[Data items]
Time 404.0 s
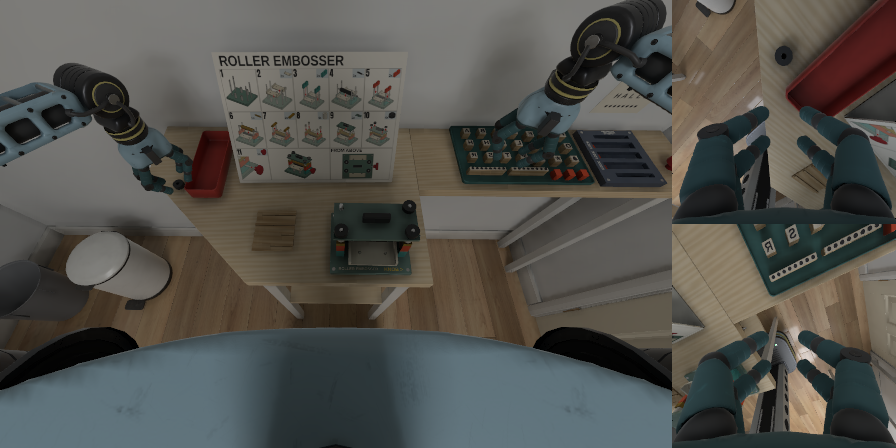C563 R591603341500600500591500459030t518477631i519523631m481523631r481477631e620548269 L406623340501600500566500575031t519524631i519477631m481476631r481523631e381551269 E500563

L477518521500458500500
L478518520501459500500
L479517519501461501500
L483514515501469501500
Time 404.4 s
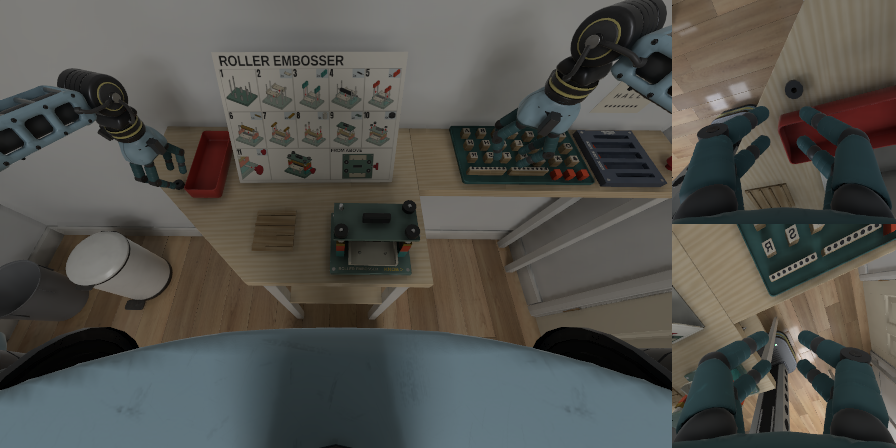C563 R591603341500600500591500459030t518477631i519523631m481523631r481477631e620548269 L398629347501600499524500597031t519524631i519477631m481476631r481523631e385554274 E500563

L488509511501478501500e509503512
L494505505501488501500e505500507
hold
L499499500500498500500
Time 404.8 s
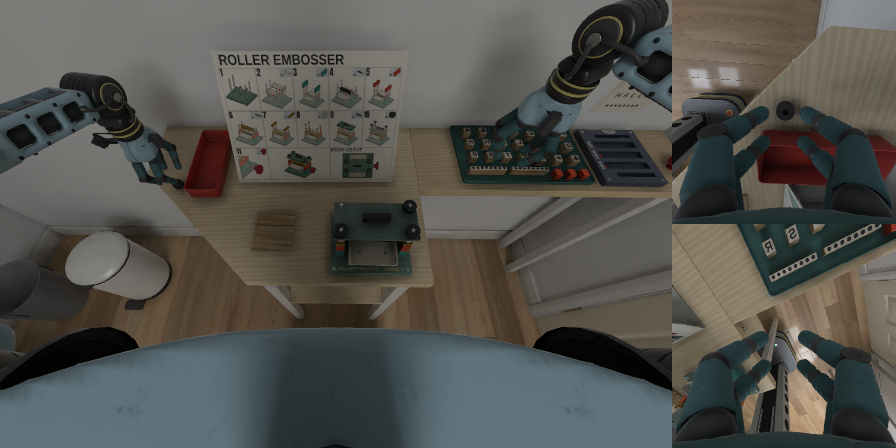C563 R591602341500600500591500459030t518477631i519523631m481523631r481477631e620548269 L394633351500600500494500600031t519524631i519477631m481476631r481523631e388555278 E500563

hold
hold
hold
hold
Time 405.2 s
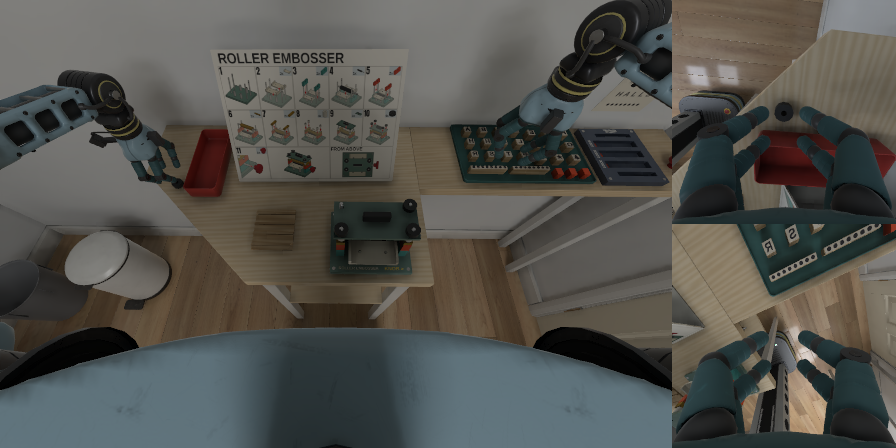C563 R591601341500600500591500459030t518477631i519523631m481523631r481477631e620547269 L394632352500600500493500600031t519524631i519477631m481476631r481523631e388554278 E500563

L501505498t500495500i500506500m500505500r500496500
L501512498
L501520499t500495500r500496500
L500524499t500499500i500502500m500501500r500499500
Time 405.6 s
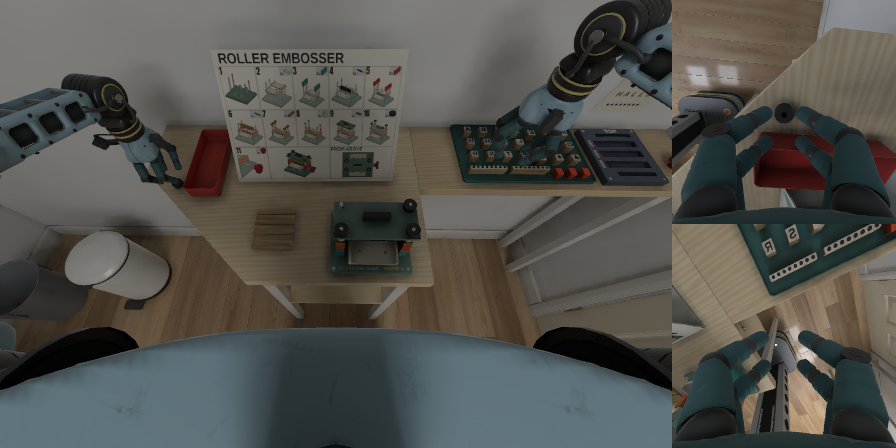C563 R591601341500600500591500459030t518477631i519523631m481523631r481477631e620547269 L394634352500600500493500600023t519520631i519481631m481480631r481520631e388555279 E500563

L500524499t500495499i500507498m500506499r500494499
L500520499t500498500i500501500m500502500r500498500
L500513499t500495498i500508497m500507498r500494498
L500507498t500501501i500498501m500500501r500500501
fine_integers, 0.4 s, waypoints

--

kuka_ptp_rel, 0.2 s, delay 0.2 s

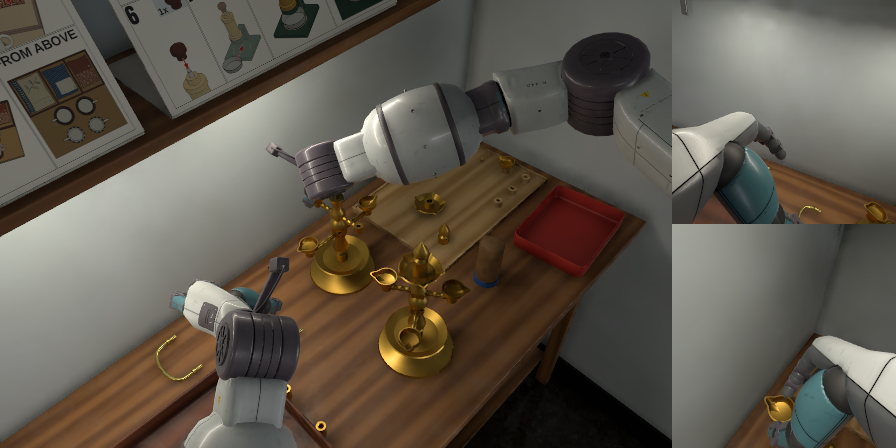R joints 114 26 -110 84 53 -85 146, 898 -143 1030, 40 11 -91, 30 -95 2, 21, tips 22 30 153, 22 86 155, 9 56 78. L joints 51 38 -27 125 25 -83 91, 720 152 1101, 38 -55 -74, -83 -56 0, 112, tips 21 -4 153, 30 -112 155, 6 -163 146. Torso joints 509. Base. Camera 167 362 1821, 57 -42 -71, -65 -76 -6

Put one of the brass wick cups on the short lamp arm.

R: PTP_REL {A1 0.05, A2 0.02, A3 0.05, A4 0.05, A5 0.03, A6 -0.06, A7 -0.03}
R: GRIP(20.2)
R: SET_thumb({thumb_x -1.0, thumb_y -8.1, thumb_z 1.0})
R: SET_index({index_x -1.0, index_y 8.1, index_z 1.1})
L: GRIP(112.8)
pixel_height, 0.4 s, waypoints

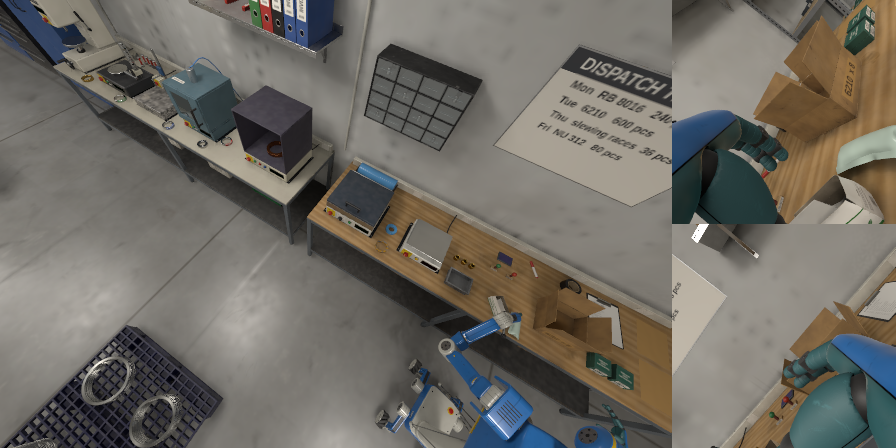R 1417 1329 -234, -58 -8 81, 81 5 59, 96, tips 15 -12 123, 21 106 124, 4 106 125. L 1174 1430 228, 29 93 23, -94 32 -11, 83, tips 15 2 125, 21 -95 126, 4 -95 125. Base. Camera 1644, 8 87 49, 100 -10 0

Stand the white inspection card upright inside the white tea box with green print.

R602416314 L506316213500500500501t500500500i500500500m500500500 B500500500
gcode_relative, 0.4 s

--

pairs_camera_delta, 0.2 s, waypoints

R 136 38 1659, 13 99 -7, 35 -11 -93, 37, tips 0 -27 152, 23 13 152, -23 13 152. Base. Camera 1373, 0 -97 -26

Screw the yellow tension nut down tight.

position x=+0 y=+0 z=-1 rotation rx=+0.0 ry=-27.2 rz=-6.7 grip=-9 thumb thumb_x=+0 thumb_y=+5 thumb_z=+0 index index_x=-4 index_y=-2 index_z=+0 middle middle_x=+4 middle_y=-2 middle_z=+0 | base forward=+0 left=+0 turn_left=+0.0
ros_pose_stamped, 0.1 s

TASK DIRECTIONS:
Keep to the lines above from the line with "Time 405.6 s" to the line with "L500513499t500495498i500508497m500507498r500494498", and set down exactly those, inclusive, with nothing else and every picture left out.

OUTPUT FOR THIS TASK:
Time 405.6 s
C563 R591601341500600500591500459030t518477631i519523631m481523631r481477631e620547269 L394634352500600500493500600023t519520631i519481631m481480631r481520631e388555279 E500563

L500524499t500495499i500507498m500506499r500494499
L500520499t500498500i500501500m500502500r500498500
L500513499t500495498i500508497m500507498r500494498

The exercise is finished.